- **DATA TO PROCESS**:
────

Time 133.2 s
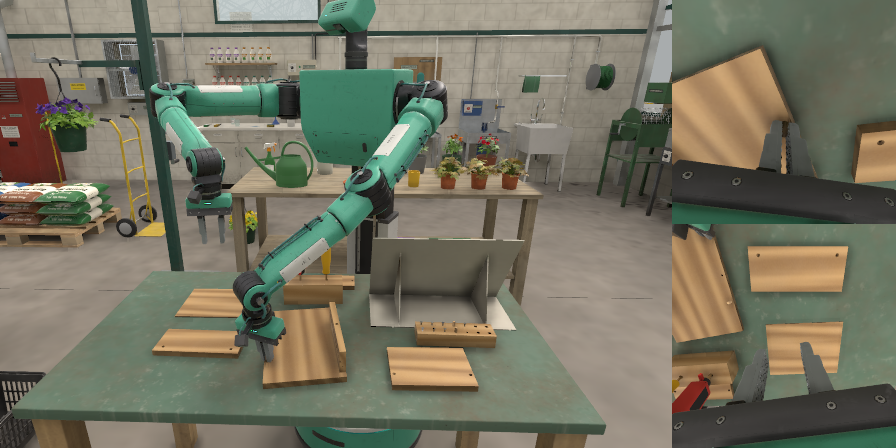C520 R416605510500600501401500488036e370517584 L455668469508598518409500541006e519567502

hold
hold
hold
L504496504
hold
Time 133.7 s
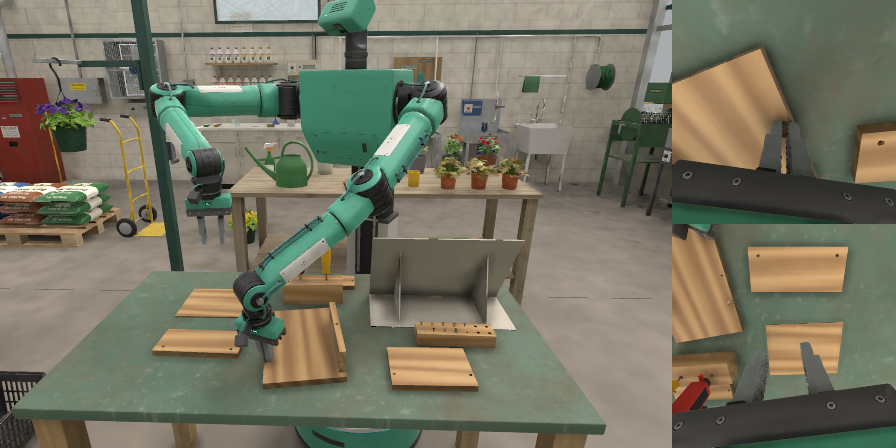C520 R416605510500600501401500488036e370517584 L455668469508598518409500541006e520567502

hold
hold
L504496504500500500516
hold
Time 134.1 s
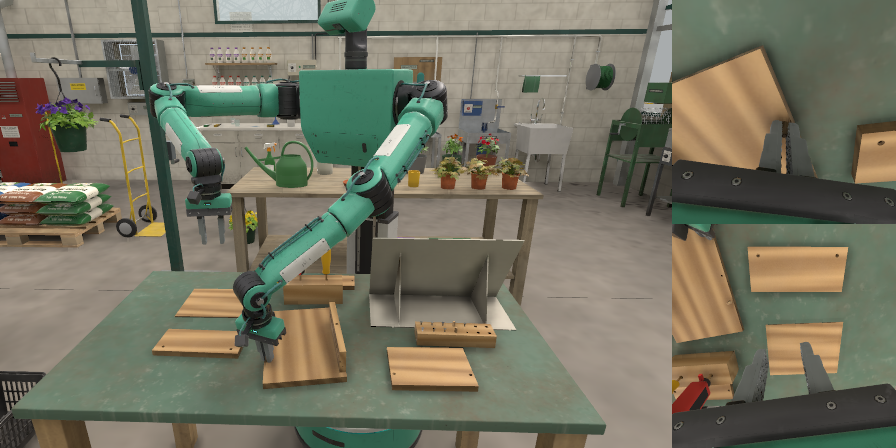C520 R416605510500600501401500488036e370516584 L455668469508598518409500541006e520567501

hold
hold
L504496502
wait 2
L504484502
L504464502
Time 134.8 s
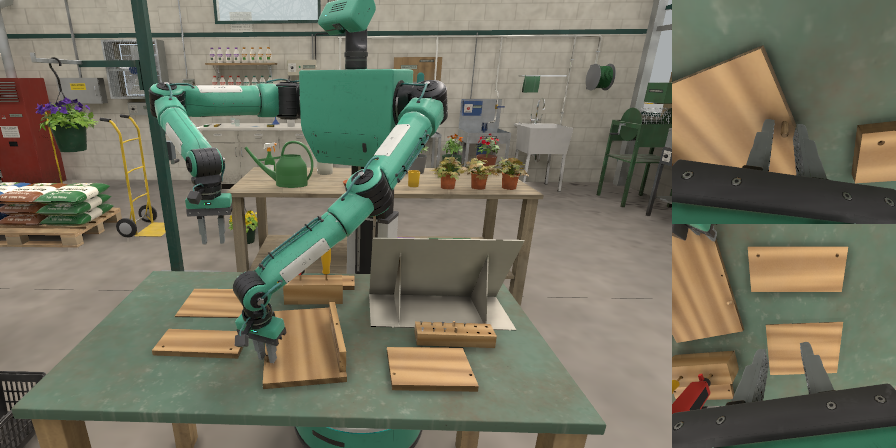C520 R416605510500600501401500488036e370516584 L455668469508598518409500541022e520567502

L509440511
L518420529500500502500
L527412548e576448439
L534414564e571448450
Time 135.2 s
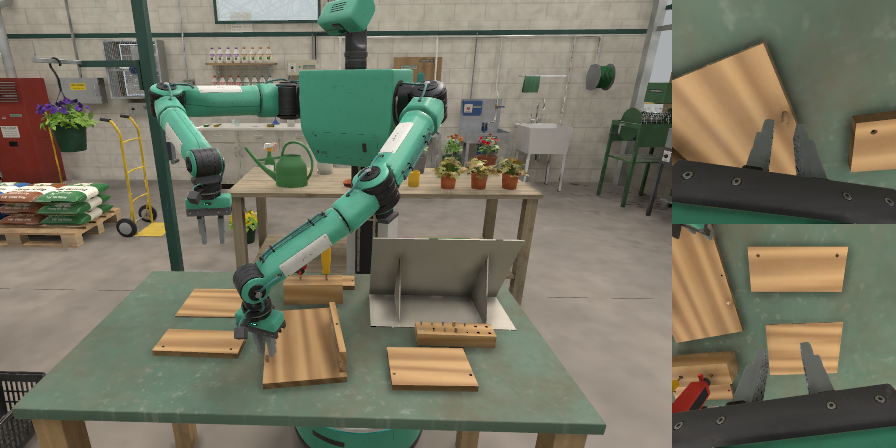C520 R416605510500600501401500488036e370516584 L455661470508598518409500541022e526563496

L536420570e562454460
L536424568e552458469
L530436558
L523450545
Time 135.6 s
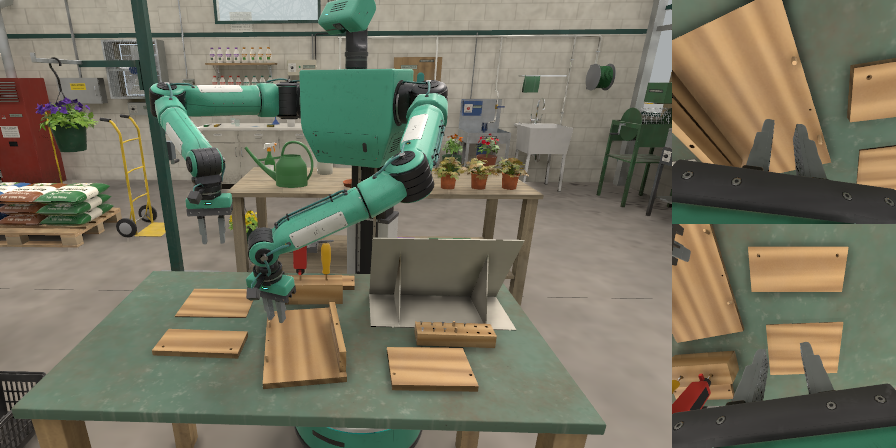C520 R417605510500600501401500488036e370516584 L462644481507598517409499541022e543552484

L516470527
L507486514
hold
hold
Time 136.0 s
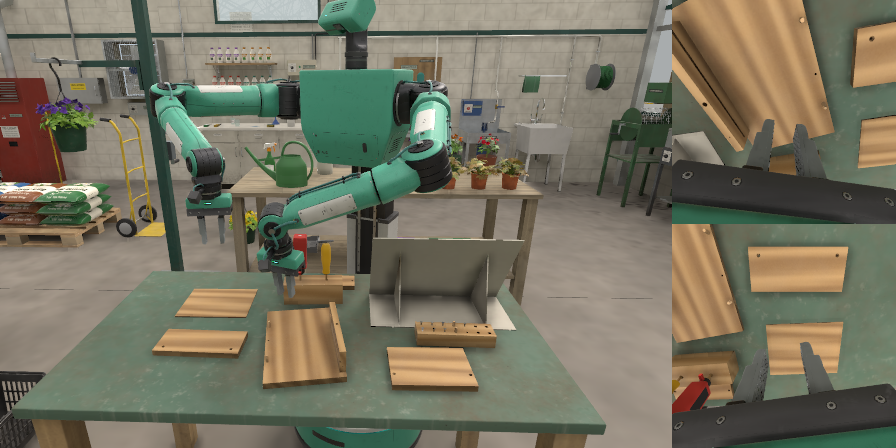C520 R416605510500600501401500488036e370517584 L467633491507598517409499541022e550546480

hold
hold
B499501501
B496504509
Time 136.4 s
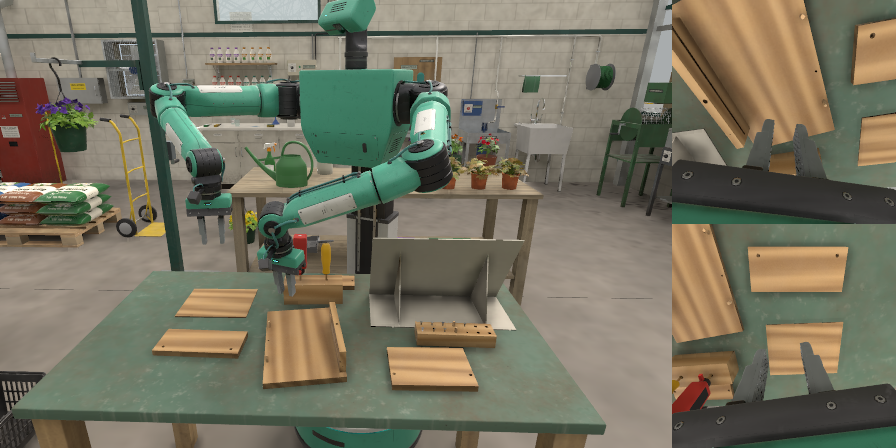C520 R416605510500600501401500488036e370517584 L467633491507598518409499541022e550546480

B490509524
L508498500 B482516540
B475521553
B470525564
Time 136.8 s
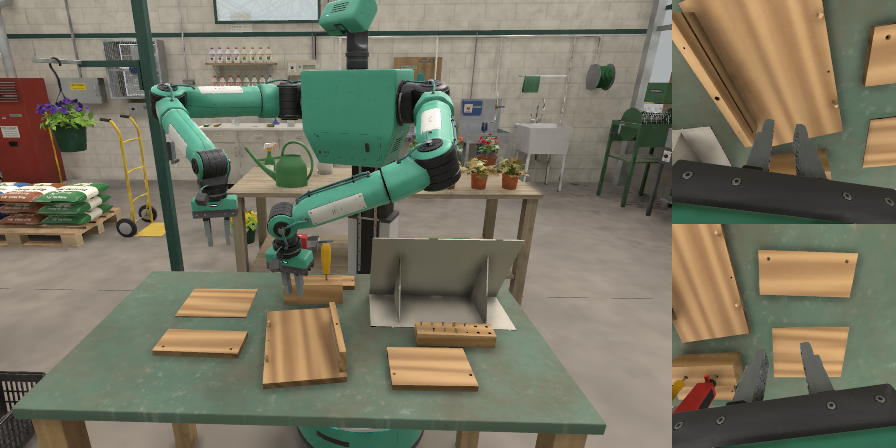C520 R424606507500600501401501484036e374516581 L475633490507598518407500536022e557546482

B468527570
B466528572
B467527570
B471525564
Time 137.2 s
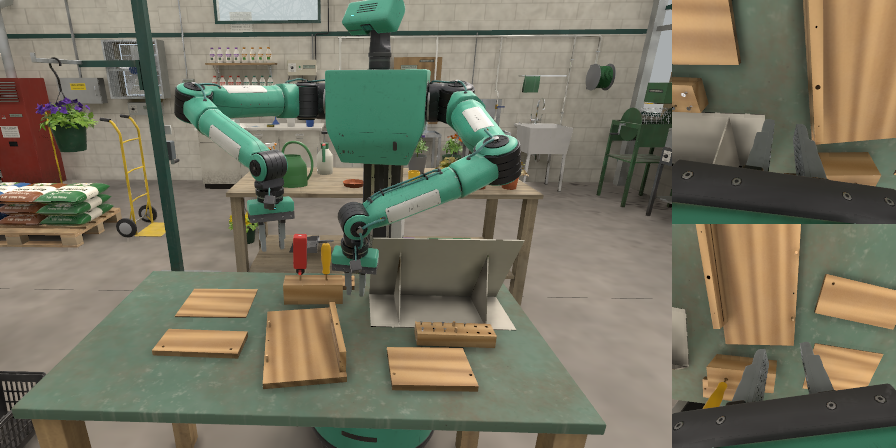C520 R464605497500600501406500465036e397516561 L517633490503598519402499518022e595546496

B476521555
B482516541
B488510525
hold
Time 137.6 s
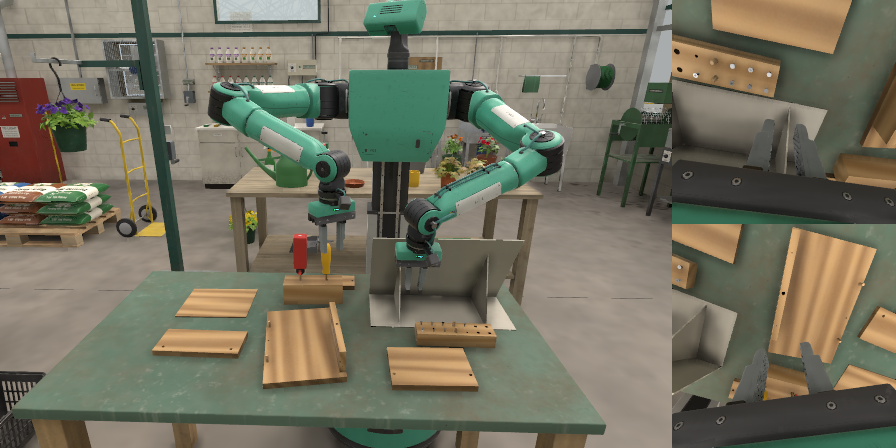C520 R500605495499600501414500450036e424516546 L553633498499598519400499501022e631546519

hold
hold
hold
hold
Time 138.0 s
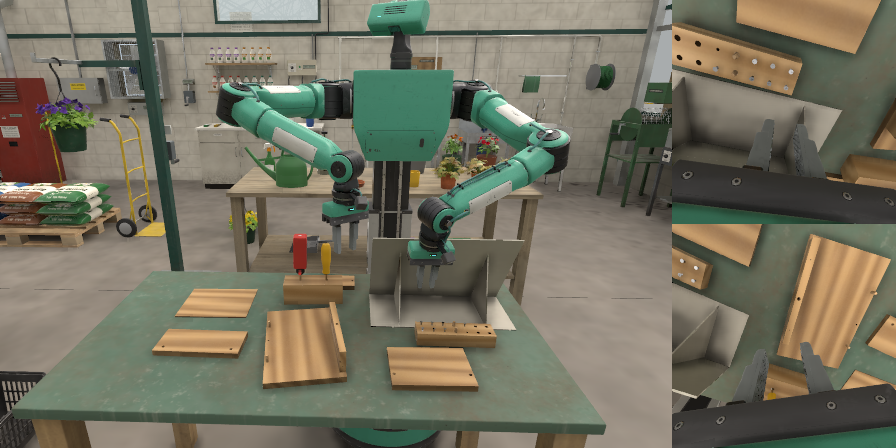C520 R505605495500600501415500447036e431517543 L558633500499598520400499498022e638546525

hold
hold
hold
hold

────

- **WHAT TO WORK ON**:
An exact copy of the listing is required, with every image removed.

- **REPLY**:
Time 133.2 s
C520 R416605510500600501401500488036e370517584 L455668469508598518409500541006e519567502

hold
hold
hold
L504496504
hold
Time 133.7 s
C520 R416605510500600501401500488036e370517584 L455668469508598518409500541006e520567502

hold
hold
L504496504500500500516
hold
Time 134.1 s
C520 R416605510500600501401500488036e370516584 L455668469508598518409500541006e520567501

hold
hold
L504496502
wait 2
L504484502
L504464502
Time 134.8 s
C520 R416605510500600501401500488036e370516584 L455668469508598518409500541022e520567502

L509440511
L518420529500500502500
L527412548e576448439
L534414564e571448450
Time 135.2 s
C520 R416605510500600501401500488036e370516584 L455661470508598518409500541022e526563496

L536420570e562454460
L536424568e552458469
L530436558
L523450545
Time 135.6 s
C520 R417605510500600501401500488036e370516584 L462644481507598517409499541022e543552484

L516470527
L507486514
hold
hold
Time 136.0 s
C520 R416605510500600501401500488036e370517584 L467633491507598517409499541022e550546480

hold
hold
B499501501
B496504509
Time 136.4 s
C520 R416605510500600501401500488036e370517584 L467633491507598518409499541022e550546480

B490509524
L508498500 B482516540
B475521553
B470525564
Time 136.8 s
C520 R424606507500600501401501484036e374516581 L475633490507598518407500536022e557546482

B468527570
B466528572
B467527570
B471525564
Time 137.2 s
C520 R464605497500600501406500465036e397516561 L517633490503598519402499518022e595546496

B476521555
B482516541
B488510525
hold
Time 137.6 s
C520 R500605495499600501414500450036e424516546 L553633498499598519400499501022e631546519

hold
hold
hold
hold
Time 138.0 s
C520 R505605495500600501415500447036e431517543 L558633500499598520400499498022e638546525

hold
hold
hold
hold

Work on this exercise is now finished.